Vigilance is necessary during reduction to ensure that the intestines are actually moving into the peritoneal cavity as the silo is squeezed. Otherwise, bowel loops may be compacted together or pressed against the ring of the silo or the margins of the defect, causing congestion or ischemia. Any sign of venous congestion mandates removal of the silo and inspection of the intestines. Necrosis of the duodenum from the ring of the silo abutting its anterior wall has been reported.[56] (See the image below.)

The baby in the image above is truly remarkable. She was born with jejunal atresia and necrosis of the distal small intestine and necrosis of the antimesenteric aspect of the atretic jejunum. This was excised, and the remaining intestine was tubularized. Ultimately, it became dilated; we utilized the serial transverse enteroplasty (STEP) procedure[57] and created an anastomosis to the distal microcolon. Anastomotic stricture occurred and required several revisions, but each time the proximal intestine dilated, making it amenable to additional STEP procedures. This infant was referred for an intestinal transplantation, which proved to not be necessary.

See the images below.

Bladder exstrophy

Surgical repair of bladder exstrophy aims to preserve kidney function. Surgical reconstruction involves the following:

• The bladder is dissected away from its attachments to the lower abdominal wall and folded upon itself.

• Closure of the lower abdominal wall defect necessitates creating a space for the bladder and other pelvic organs.

• The shape of the pelvis must be altered, from flat and shallow to concave.
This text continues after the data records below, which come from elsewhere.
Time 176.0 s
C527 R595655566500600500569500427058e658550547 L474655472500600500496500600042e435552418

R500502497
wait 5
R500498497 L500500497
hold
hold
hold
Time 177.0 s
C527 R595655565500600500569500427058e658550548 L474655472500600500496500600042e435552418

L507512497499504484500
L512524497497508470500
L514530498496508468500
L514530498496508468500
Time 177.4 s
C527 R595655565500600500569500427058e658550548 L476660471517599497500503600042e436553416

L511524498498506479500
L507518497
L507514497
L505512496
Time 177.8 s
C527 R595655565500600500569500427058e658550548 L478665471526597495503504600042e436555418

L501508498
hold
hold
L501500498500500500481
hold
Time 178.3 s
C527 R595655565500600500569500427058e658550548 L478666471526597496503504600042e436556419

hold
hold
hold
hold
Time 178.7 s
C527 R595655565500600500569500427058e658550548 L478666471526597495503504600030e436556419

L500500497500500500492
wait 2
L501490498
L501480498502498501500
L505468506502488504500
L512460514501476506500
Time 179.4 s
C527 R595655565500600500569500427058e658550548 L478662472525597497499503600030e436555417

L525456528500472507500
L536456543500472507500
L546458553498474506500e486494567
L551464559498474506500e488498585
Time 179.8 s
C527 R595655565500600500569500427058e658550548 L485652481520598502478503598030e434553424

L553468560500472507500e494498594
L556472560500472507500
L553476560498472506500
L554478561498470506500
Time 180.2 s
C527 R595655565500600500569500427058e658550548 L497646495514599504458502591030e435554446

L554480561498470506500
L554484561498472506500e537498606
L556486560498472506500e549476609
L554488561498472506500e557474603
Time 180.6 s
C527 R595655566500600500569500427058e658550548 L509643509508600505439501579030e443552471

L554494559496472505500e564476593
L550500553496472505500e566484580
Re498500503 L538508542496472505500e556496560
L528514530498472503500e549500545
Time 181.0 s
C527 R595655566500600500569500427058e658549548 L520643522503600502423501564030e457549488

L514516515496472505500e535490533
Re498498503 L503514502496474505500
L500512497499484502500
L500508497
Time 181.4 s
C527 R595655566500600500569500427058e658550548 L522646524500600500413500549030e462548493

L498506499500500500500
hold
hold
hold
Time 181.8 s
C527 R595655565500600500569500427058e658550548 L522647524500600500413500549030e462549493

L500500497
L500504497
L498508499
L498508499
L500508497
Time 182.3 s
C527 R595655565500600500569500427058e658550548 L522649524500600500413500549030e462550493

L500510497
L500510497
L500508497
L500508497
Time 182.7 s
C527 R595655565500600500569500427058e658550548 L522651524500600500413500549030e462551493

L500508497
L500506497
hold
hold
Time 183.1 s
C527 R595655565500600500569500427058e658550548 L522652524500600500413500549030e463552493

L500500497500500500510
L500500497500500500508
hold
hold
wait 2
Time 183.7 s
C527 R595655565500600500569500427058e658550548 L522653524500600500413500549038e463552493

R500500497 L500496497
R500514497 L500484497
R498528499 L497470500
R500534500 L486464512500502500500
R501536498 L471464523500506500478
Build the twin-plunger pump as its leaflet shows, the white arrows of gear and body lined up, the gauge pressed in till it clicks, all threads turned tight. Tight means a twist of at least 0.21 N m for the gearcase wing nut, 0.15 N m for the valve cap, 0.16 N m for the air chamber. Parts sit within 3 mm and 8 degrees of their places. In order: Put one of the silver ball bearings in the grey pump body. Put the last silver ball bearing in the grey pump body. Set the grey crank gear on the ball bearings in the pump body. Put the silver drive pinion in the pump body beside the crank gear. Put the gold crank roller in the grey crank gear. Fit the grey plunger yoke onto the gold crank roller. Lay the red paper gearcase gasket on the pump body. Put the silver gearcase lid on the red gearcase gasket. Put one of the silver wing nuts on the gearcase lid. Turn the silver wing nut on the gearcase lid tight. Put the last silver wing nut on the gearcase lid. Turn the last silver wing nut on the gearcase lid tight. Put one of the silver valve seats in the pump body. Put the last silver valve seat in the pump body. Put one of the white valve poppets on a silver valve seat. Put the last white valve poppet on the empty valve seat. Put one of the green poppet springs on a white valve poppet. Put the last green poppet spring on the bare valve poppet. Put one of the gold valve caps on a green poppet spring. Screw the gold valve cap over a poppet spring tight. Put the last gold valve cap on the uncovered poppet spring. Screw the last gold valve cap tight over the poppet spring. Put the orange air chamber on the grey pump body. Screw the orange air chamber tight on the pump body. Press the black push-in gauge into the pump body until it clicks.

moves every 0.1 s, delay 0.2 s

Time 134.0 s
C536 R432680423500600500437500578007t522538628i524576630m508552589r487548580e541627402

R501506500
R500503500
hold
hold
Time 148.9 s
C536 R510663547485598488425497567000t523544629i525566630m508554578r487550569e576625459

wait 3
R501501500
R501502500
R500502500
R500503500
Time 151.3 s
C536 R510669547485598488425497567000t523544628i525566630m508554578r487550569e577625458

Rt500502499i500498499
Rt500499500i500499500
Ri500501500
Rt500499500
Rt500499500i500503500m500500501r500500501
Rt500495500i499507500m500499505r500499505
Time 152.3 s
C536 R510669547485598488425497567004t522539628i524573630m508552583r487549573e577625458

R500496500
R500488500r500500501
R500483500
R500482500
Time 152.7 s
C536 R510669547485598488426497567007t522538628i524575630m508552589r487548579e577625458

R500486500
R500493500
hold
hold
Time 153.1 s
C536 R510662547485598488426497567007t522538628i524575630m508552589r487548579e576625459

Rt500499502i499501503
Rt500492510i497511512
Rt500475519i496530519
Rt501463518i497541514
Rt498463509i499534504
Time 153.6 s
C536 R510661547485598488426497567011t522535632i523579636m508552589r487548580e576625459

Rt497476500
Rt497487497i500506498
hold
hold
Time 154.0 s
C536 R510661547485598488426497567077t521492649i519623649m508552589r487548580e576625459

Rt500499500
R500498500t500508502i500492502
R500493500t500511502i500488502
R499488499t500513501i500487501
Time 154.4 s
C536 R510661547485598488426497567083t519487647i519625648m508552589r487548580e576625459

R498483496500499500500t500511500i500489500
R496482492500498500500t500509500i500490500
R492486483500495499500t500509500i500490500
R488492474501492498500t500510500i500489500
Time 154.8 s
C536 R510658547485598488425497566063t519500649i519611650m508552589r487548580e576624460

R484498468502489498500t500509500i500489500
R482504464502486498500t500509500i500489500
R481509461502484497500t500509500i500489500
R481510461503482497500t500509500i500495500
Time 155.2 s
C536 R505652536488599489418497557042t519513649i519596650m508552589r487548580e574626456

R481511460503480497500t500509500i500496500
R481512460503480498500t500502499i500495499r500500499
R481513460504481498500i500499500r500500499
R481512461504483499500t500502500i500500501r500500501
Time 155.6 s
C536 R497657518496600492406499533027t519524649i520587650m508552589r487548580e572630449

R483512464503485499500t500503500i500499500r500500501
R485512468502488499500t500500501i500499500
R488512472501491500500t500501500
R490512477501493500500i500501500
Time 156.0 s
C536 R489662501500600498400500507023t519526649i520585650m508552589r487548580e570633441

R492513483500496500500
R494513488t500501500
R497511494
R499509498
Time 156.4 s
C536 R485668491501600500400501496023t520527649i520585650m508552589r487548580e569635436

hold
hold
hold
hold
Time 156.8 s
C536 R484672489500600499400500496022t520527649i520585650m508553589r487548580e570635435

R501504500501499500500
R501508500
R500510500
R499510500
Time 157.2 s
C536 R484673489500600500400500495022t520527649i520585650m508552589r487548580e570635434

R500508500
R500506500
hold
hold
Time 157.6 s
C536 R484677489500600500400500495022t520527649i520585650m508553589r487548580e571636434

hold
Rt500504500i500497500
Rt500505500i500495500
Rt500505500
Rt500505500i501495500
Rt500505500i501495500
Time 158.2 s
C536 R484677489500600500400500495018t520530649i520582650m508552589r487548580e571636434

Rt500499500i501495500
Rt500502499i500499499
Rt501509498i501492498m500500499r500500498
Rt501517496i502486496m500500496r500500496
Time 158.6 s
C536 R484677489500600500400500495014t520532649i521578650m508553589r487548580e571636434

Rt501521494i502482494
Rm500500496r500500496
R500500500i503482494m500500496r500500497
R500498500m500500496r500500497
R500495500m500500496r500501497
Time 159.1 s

• The intersymphyseal band between the splayed pubic symphysis is divided, and the anterolateral pelvic bones are rotated medially. If left untreated, affected children have a waddling gait because of the "down-and-out" rotation of the anterior pelvic ring and diastasis of the pubic symphysis.

• Urinary continence and voluntary micturition is obtained by early closure of the bladder and reconstruction of the bladder neck and urethra.

• Vesicoureteral reflux is usually present and requires antibiotics and, perhaps, ureteral reimplantation.

• Finally, epispadias is corrected, to achieve adequate genitourinary function.

See the images below.

Prune-belly syndrome

Operative procedures to correct prune-belly syndrome include the following:

• Reconstruction of the abdominal wall (especially the lower portion)

• Repair of the urinary collecting system (megaureters and megacystis)

• Performance of bilateral orchiopexies

Cloacal exstrophy

Repair of cloacal exstrophy includes the following:

• Reduction of the prolapsed ileum (the "elephant trunk")

• Separation of the flayed-open cecum from the central portion of the bifid bladder; this placode of cecum is tubularized

• Approximation and repair of the bladder halves as in bladder exstrophy

• Later, mobilization and anastomosis of the colostomy to the rudimentary hind gut and creation of a stoma; or an anus may be reconstructed by posterior sagittal anorectoplasty[58]

See the images below.

Diet

Infants with omphaloceles have normal intestine and do not require special formulas. The occasional intestinal atresia, perhaps associated with a patent omphalomesenteric duct, is not usually associated with short gut.

Those with gastroschisis, however, may have sustained injury to the intestine and thus may require elemental formulas or protein hydrolysates with lactose-free carbohydrates, or medium-chain triglycerides.

Babies with short-gut syndrome absorb medium-chain triglycerides more readily than long-chain triglycerides; paradoxically, the latter are more valuable with regard to gut adaptation.

Activity

The liver of a child with a repaired giant omphalocele is located in the epigastrium, where it is more vulnerable to trauma. Therefore, these children should avoid contact sports.

Following discharge, these infants require close follow-up to assess their growth and weight gain, and to chronicle developmental milestones.

They frequently have symptoms of gastroesophageal reflux (GER), which are notoriously variable, and which may occasionally be life-threatening. Treatment for GER follows the same principles as for other infants.

Hirschsprung disease may also occur. Physicians should consider this diagnosis in a child with refractory constipation and failure to thrive.